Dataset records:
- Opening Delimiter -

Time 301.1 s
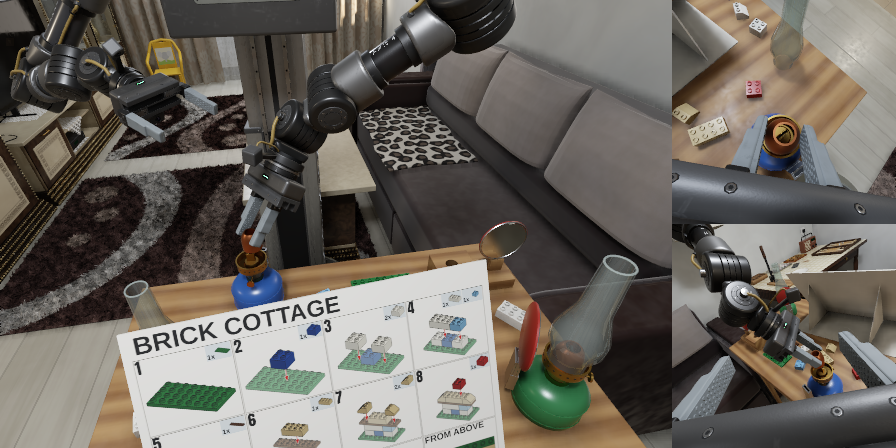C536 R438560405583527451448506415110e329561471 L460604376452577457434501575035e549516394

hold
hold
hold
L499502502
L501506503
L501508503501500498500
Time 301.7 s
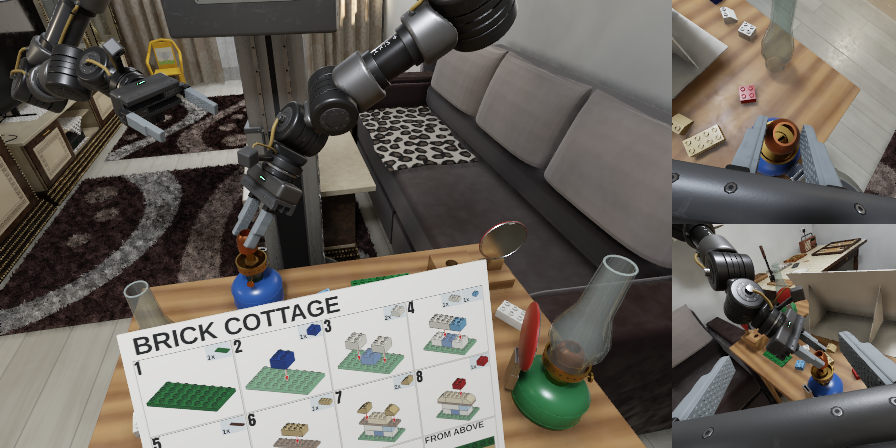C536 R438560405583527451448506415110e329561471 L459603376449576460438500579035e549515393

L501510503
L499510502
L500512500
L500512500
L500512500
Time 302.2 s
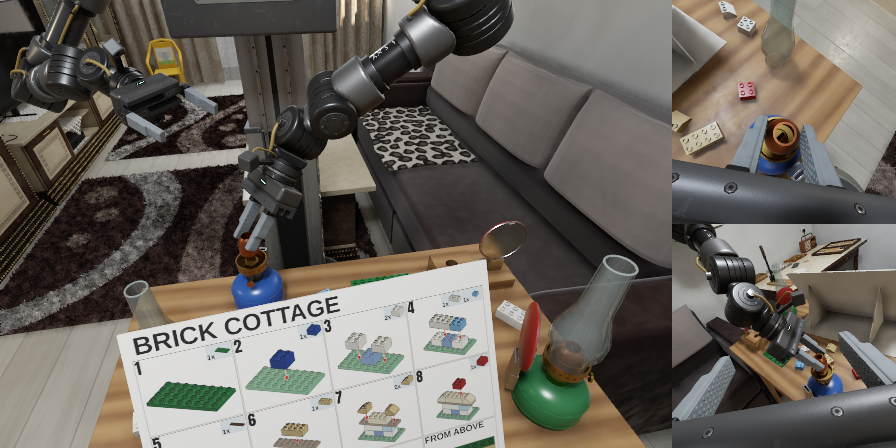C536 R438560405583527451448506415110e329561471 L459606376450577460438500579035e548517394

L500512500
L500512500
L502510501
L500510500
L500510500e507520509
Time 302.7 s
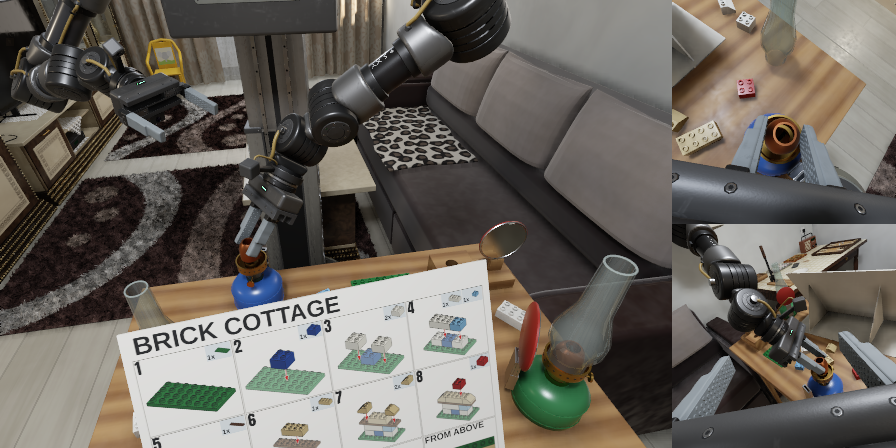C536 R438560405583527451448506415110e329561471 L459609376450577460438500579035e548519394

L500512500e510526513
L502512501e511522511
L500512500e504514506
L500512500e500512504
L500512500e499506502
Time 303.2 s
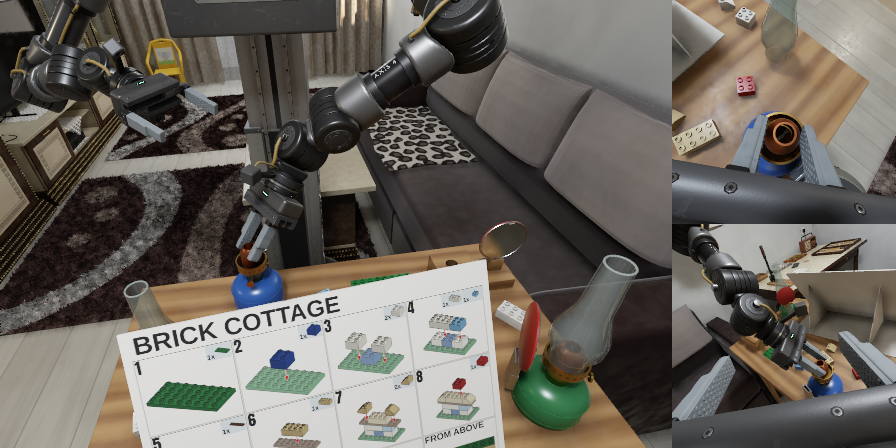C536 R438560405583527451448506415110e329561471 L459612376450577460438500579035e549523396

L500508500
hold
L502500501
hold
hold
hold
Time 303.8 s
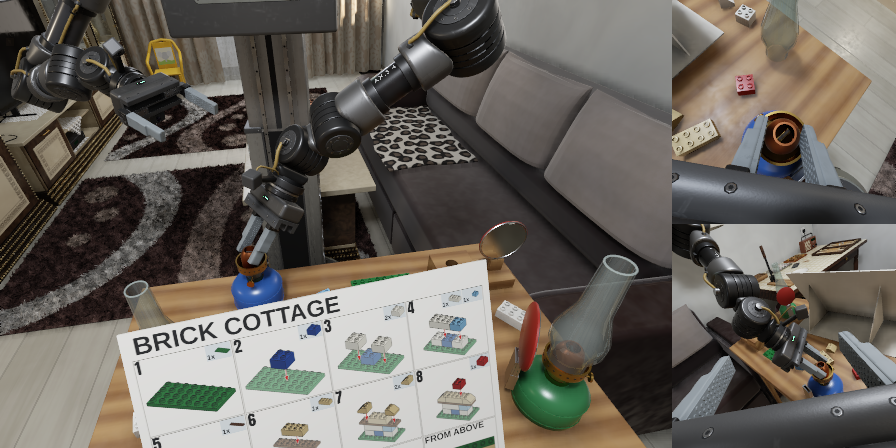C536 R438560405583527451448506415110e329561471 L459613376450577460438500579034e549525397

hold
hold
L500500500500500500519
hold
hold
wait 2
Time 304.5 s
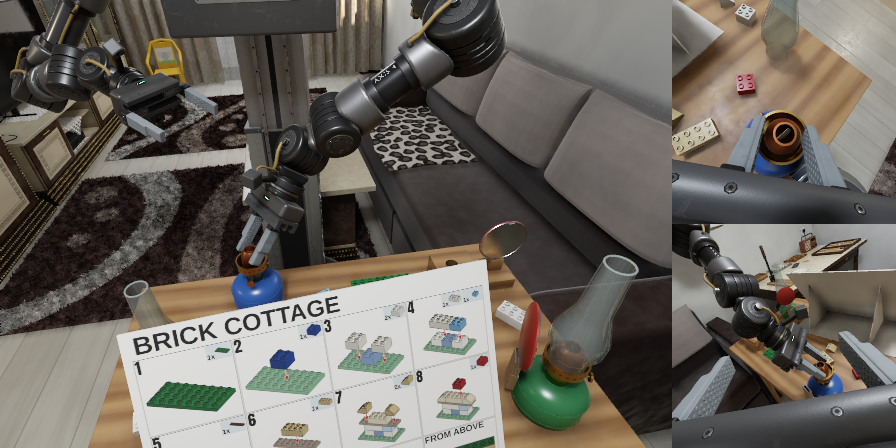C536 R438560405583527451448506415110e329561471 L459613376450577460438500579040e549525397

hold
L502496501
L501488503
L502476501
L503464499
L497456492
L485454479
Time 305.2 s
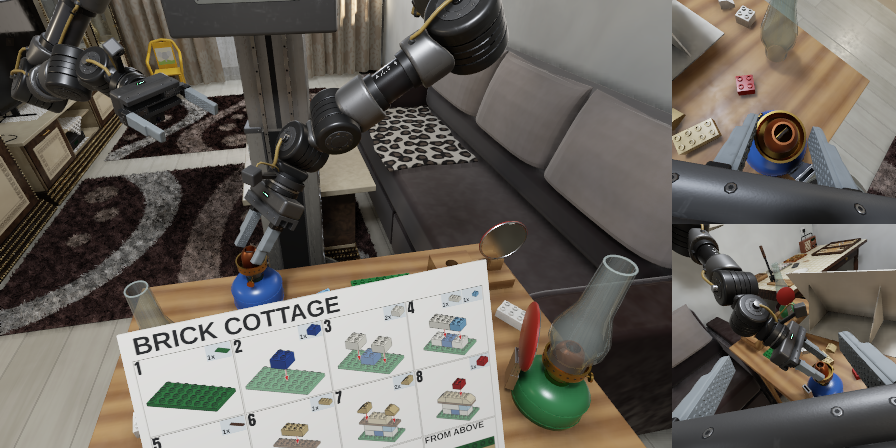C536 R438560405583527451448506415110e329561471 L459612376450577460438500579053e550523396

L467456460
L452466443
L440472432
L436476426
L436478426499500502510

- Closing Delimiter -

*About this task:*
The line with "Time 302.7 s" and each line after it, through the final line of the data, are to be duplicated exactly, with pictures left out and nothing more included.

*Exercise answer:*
Time 302.7 s
C536 R438560405583527451448506415110e329561471 L459609376450577460438500579035e548519394

L500512500e510526513
L502512501e511522511
L500512500e504514506
L500512500e500512504
L500512500e499506502
Time 303.2 s
C536 R438560405583527451448506415110e329561471 L459612376450577460438500579035e549523396

L500508500
hold
L502500501
hold
hold
hold
Time 303.8 s
C536 R438560405583527451448506415110e329561471 L459613376450577460438500579034e549525397

hold
hold
L500500500500500500519
hold
hold
wait 2
Time 304.5 s
C536 R438560405583527451448506415110e329561471 L459613376450577460438500579040e549525397

hold
L502496501
L501488503
L502476501
L503464499
L497456492
L485454479
Time 305.2 s
C536 R438560405583527451448506415110e329561471 L459612376450577460438500579053e550523396

L467456460
L452466443
L440472432
L436476426
L436478426499500502510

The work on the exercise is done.